At our first homestay they were under construction so we were shuttled off to the neighbor's house to sleep in the stilted home on bamboo floors. We had pads and huge thick blankets, and a long walk to the toilet. The "shower" which I could not sort out ended up being a tap near the floor, so I resorted- because the water was just icy- to soaping the essentials, ahem- and figuring that I'd do the whole thing at the next stop. Food was magnificent- a great variety of home made, much rice, vegetables, pork, chicken. The dogs are all very wary here, even the puppies, until you can catch one and cuddle them, and when they realize you're a petter, their tails go nuts and they can't lick you enough. Most would rather bite than allow you to touch, so I've learned to be very careful of them.
The terraced hills and sweet calm of the area is sometimes broken by someone's motorbike, or the loud music from a neighbor's stereo system. The first night the wife came in and proudly turned on the tv, which was irritating, because I had so badly wanted to escape just that kind of noise, and the silence was such a balm. However, Chi quite rightly pointed out that to these people, to be the only family in the village with a color tv was quite a statement of status. Sigh. This I understand fully, being a child of the fifties, of course. It's only after we've been so deeply invaded by technology that we want to return to some semblance of silence!

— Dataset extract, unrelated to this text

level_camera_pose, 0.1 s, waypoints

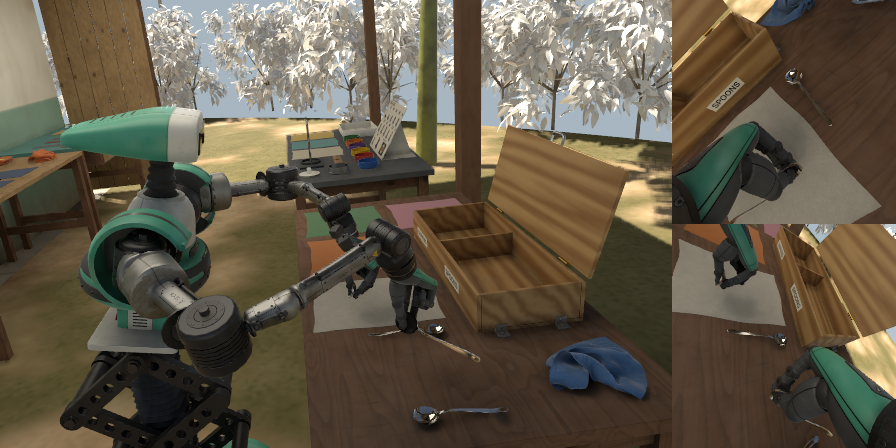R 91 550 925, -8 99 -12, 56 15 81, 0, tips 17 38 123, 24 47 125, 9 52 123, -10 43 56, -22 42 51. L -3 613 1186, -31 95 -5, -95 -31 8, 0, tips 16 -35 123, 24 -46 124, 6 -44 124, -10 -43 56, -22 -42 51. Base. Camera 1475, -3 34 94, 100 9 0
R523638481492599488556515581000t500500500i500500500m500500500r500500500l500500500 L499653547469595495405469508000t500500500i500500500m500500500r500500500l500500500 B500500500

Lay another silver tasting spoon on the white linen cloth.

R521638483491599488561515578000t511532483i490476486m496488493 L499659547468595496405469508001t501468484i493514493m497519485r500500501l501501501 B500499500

The morning was cool, and a light mist lay on the mountains, which were nearly conical and pointed in this area. In the early hours the women in their cone hats set forth to continue their work on prepping the fields for the rice planting to come in April. The ducks and geese with their long necks fed in the waters and the dogs patrolled the clay roads. Out in these hills the roads are only just wide enough to accommodate one car or truck, and there is much beeping around corners because their bulk takes up all available space. Much of the traffic takes place through the rice paddies by foot, motorcyle and bike which is what we did the next day.

Fully fed we took off by foot for a solid two hour hike in the morning, the sun behind the clouds to soften the heat and keep things easy on our heads. Despite the presence of many animals large and small there was little more than an organic smell- which indicates how carefully offal was used to fertilize the prolliferation of gardens. Dogs everywhere but not once did I smell dog poop. That fascinated me. The whole area was so clean smelling, and what I did smell was that wholesome smell of things growing.

Our hike took us alongside the irrigation ditches, through the paddies so that we could see the crops close up in their dormant stage. Everywhere people greeted us, tickled that they knew a few English words and we could practice our Vietnamese words. By this time I'd had a chance to negotiate prices on dudu (papaya) and buy a few things using my language and so far hadn't gotten myself arrested, no small feat yet, but there's still plenty of time. What I did find that the ability to pay two compliments to the homestay hosts: Vietnam is a beautiful country, and the Vietnamese are a beautiful people (two very simple phrases in fact) were extremely well received, and went a long way towards making us welcome. I flat forgot all my notes and I'm just lucky to be able to remember those.

More later, the troops are assembling three floors down.